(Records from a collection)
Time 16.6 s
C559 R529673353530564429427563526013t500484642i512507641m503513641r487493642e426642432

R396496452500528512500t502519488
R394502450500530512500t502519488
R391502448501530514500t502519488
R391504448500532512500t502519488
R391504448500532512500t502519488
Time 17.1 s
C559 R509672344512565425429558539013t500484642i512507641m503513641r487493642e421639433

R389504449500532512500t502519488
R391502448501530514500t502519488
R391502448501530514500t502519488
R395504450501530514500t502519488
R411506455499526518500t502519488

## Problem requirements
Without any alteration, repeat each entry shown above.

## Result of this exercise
Time 16.6 s
C559 R529673353530564429427563526013t500484642i512507641m503513641r487493642e426642432

R396496452500528512500t502519488
R394502450500530512500t502519488
R391502448501530514500t502519488
R391504448500532512500t502519488
R391504448500532512500t502519488
Time 17.1 s
C559 R509672344512565425429558539013t500484642i512507641m503513641r487493642e421639433

R389504449500532512500t502519488
R391502448501530514500t502519488
R391502448501530514500t502519488
R395504450501530514500t502519488
R411506455499526518500t502519488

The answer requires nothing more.